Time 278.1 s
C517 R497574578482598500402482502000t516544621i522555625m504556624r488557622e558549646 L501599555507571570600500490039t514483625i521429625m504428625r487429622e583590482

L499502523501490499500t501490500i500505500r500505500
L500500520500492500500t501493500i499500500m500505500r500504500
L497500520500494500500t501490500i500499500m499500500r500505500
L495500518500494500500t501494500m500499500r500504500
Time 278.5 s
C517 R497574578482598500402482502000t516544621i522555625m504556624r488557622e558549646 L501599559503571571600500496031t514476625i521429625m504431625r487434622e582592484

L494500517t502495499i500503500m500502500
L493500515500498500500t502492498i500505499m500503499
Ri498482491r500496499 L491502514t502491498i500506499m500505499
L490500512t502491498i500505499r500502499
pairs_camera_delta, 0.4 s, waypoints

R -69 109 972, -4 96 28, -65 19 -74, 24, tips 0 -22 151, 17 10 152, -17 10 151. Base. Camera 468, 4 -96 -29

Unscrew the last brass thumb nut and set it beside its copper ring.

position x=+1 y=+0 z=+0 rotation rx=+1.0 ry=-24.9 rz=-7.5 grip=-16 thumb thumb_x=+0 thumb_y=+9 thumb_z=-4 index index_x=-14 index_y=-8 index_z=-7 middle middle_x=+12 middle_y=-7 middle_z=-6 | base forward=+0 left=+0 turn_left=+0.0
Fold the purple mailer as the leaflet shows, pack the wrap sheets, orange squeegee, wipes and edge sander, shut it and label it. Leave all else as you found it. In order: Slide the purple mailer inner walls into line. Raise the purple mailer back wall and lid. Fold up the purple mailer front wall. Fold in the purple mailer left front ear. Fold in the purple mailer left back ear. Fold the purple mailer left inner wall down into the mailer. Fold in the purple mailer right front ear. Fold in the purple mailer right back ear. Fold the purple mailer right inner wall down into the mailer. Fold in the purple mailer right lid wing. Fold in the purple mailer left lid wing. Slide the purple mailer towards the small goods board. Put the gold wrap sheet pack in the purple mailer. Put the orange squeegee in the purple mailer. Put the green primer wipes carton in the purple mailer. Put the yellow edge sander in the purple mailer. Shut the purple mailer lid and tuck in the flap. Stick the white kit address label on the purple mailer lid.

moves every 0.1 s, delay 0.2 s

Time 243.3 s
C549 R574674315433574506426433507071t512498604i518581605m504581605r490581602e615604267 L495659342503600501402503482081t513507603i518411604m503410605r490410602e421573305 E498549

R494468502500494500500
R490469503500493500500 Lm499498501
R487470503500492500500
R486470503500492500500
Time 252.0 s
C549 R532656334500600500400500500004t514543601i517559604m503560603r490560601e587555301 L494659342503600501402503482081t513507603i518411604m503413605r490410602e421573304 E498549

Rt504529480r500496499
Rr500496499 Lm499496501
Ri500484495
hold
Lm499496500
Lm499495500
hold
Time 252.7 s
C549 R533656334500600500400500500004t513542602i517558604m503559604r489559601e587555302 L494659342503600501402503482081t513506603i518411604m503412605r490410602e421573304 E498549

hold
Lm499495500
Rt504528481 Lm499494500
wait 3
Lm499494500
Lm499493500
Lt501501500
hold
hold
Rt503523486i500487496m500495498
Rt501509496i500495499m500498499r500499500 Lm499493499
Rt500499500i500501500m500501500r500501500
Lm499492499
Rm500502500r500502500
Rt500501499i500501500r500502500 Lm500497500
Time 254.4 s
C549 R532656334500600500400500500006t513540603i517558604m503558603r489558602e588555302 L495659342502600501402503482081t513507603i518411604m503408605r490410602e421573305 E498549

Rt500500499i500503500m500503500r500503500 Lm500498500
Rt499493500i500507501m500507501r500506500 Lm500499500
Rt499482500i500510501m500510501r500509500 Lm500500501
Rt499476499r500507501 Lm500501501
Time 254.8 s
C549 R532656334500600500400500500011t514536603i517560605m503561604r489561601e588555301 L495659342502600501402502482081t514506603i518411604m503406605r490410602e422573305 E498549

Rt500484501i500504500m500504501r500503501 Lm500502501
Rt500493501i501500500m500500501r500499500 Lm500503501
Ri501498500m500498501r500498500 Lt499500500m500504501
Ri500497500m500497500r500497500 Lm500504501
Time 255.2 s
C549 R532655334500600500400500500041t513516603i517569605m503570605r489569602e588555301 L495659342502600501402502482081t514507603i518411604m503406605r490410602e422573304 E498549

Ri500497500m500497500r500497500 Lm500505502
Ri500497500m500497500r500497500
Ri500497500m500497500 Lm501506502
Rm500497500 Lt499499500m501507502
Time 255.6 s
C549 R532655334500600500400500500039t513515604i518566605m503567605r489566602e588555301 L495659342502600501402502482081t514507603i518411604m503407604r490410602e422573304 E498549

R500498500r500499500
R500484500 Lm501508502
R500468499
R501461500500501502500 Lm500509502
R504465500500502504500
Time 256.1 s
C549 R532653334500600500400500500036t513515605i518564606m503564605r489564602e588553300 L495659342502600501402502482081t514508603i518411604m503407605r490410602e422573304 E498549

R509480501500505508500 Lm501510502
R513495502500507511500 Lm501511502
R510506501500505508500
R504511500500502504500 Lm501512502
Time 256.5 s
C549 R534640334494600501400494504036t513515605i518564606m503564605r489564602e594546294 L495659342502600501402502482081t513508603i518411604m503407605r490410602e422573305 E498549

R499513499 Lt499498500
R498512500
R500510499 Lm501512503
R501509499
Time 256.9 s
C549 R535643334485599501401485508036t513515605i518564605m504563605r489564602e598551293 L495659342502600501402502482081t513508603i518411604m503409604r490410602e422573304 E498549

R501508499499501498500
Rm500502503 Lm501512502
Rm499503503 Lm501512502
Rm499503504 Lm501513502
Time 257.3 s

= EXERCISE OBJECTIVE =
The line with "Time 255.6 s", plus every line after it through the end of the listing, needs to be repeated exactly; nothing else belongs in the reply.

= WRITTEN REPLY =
Time 255.6 s
C549 R532655334500600500400500500039t513515604i518566605m503567605r489566602e588555301 L495659342502600501402502482081t514507603i518411604m503407604r490410602e422573304 E498549

R500498500r500499500
R500484500 Lm501508502
R500468499
R501461500500501502500 Lm500509502
R504465500500502504500
Time 256.1 s
C549 R532653334500600500400500500036t513515605i518564606m503564605r489564602e588553300 L495659342502600501402502482081t514508603i518411604m503407605r490410602e422573304 E498549

R509480501500505508500 Lm501510502
R513495502500507511500 Lm501511502
R510506501500505508500
R504511500500502504500 Lm501512502
Time 256.5 s
C549 R534640334494600501400494504036t513515605i518564606m503564605r489564602e594546294 L495659342502600501402502482081t513508603i518411604m503407605r490410602e422573305 E498549

R499513499 Lt499498500
R498512500
R500510499 Lm501512503
R501509499
Time 256.9 s
C549 R535643334485599501401485508036t513515605i518564605m504563605r489564602e598551293 L495659342502600501402502482081t513508603i518411604m503409604r490410602e422573304 E498549

R501508499499501498500
Rm500502503 Lm501512502
Rm499503503 Lm501512502
Rm499503504 Lm501513502
Time 257.3 s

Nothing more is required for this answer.